Last Monday afternoon, John Garcia, a dapper, 40-year-old local businessman, managed to steal the show from the entire Long Beach Symphony Orchestra, its massive deficit and its staunch supporters.
It was bleak and rainy outside the Port of Long Beach board room where the symphony task force was conducting hearings to decide the once-renowned orchestra's fate.
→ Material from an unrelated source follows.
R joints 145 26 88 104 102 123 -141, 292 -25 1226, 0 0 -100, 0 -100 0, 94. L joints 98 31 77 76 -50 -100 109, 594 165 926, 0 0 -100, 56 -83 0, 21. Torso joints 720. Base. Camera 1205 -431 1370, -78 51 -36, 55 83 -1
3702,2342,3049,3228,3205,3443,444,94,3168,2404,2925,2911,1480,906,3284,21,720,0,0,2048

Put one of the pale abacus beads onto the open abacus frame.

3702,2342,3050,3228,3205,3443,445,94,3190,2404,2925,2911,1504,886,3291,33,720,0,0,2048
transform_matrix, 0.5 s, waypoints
And it was tense and gloomy inside, as speaker after speaker was grilled by task force members about how the symphony association possibly could have run up such a large debt in so short a time.
Then it was Garcia's turn to speak: "I am going to raise $25,000 in one weekend for the performing arts in Long Beach," he said.
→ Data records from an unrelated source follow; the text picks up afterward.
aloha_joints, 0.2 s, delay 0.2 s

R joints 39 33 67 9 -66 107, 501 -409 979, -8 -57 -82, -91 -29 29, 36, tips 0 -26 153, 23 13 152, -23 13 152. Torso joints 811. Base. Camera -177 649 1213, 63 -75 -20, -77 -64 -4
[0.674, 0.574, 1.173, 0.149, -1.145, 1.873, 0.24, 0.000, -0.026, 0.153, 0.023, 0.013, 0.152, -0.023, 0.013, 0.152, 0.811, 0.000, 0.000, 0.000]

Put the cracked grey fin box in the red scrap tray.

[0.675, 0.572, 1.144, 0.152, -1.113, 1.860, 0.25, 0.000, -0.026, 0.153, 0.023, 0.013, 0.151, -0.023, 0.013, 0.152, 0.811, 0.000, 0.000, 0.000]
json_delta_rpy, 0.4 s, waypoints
Garcia owns Ripples, a beachfront bar and discotheque that he describes as "not your typical gay bar." Garcia plans three days of talent showcases and art shows to be held at Ripples over the Valentine's Day weekend to benefit the performing arts in Long Beach.
'Need More Input'
"I see a great need for the performing arts in Long Beach," Garcia told the task force. "It's equally as important as our financial district, federal building and the like. But they need more input from the gay community."
Garcia's announcement took the grim group by surprise. Not only was the offer a generous one, but one of the symphony's main complaints has been that local businesses and corporations have virtually ignored the arts here, adding to their financial difficulties.
Garcia calls the benefit "Have a Heart for the Arts," and he has already taken out advertising for the function in "DATA-BOY," an entertainment magazine serving the California and Nevada gay community. The ad features line drawings of a dignified conductor and the Ripples logo--a Tom Selleck-esque merman complete with fins.
Garcia plans to sell 450 memberships in the Ripples Row 14 Club, which, for a $50 donation, entitles members to buy two tickets for the price of one to Civic Light Opera performances, he said.
"This will get the gay community in there to support our arts in Long Beach," Garcia said in an interview. "I'm really trying to educate the gay community here."
Garcia, who has lived in this city for 23 years and run Ripples for 10 of its 12 years, is no newcomer to civic duty. In addition to his work for the arts, his Ripples-based benefits have raised money for local AIDS programs, collected toys for needy children at Christmas and collected canned goods for senior citizens during the holidays.